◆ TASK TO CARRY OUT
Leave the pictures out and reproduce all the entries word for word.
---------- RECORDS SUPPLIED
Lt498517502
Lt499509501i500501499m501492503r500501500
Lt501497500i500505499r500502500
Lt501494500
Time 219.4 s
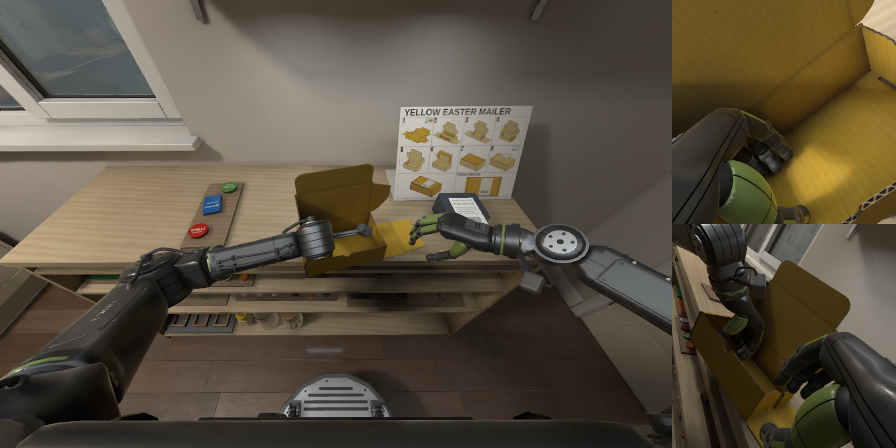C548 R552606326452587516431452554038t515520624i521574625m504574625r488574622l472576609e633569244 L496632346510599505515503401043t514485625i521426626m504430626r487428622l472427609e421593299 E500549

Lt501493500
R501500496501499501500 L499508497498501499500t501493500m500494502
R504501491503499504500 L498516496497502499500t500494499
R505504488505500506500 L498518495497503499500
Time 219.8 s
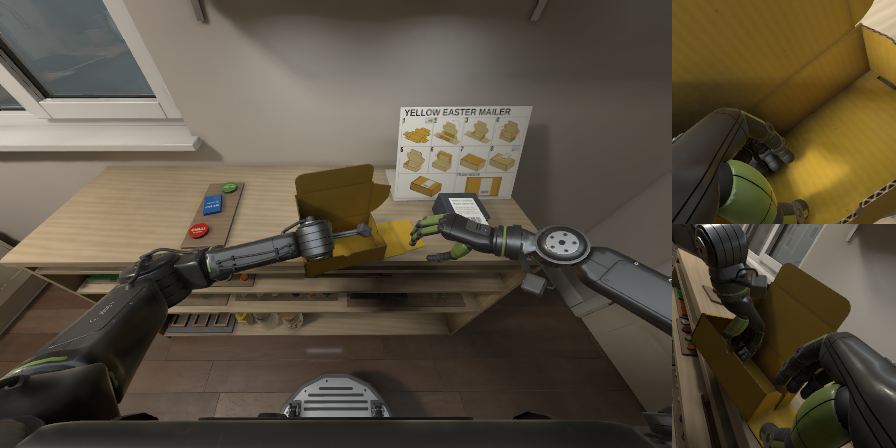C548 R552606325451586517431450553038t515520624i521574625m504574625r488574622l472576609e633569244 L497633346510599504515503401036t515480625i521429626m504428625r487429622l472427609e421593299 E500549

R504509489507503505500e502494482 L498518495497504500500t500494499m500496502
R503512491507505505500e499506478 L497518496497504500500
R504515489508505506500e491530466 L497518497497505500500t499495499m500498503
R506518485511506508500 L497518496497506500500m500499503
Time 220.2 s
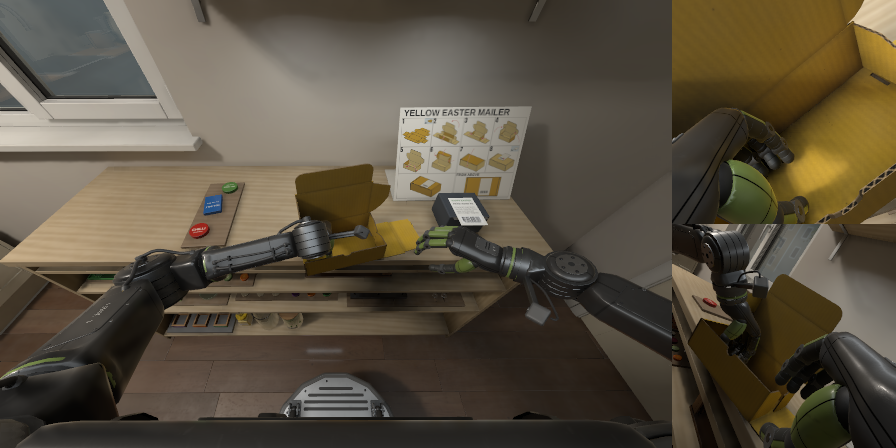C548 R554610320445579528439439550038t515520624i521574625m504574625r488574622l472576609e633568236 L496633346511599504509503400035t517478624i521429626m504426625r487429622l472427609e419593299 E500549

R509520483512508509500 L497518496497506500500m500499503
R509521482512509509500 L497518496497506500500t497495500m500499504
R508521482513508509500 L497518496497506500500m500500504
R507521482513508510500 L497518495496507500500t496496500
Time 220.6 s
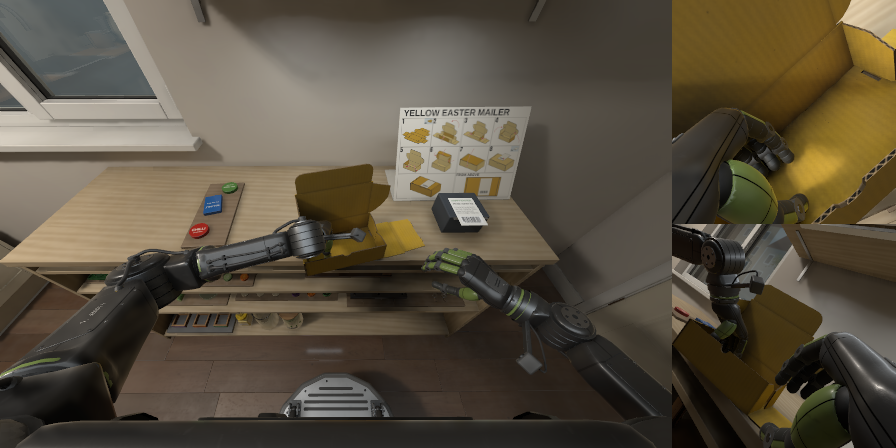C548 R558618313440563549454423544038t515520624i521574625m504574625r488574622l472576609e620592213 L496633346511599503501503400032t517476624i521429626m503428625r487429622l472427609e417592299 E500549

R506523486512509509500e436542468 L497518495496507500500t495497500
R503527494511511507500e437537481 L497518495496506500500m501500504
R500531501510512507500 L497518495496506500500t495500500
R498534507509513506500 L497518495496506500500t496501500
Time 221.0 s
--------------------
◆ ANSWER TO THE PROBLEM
Lt498517502
Lt499509501i500501499m501492503r500501500
Lt501497500i500505499r500502500
Lt501494500
Time 219.4 s
C548 R552606326452587516431452554038t515520624i521574625m504574625r488574622l472576609e633569244 L496632346510599505515503401043t514485625i521426626m504430626r487428622l472427609e421593299 E500549

Lt501493500
R501500496501499501500 L499508497498501499500t501493500m500494502
R504501491503499504500 L498516496497502499500t500494499
R505504488505500506500 L498518495497503499500
Time 219.8 s
C548 R552606325451586517431450553038t515520624i521574625m504574625r488574622l472576609e633569244 L497633346510599504515503401036t515480625i521429626m504428625r487429622l472427609e421593299 E500549

R504509489507503505500e502494482 L498518495497504500500t500494499m500496502
R503512491507505505500e499506478 L497518496497504500500
R504515489508505506500e491530466 L497518497497505500500t499495499m500498503
R506518485511506508500 L497518496497506500500m500499503
Time 220.2 s
C548 R554610320445579528439439550038t515520624i521574625m504574625r488574622l472576609e633568236 L496633346511599504509503400035t517478624i521429626m504426625r487429622l472427609e419593299 E500549

R509520483512508509500 L497518496497506500500m500499503
R509521482512509509500 L497518496497506500500t497495500m500499504
R508521482513508509500 L497518496497506500500m500500504
R507521482513508510500 L497518495496507500500t496496500
Time 220.6 s
C548 R558618313440563549454423544038t515520624i521574625m504574625r488574622l472576609e620592213 L496633346511599503501503400032t517476624i521429626m503428625r487429622l472427609e417592299 E500549

R506523486512509509500e436542468 L497518495496507500500t495497500
R503527494511511507500e437537481 L497518495496506500500m501500504
R500531501510512507500 L497518495496506500500t495500500
R498534507509513506500 L497518495496506500500t496501500
Time 221.0 s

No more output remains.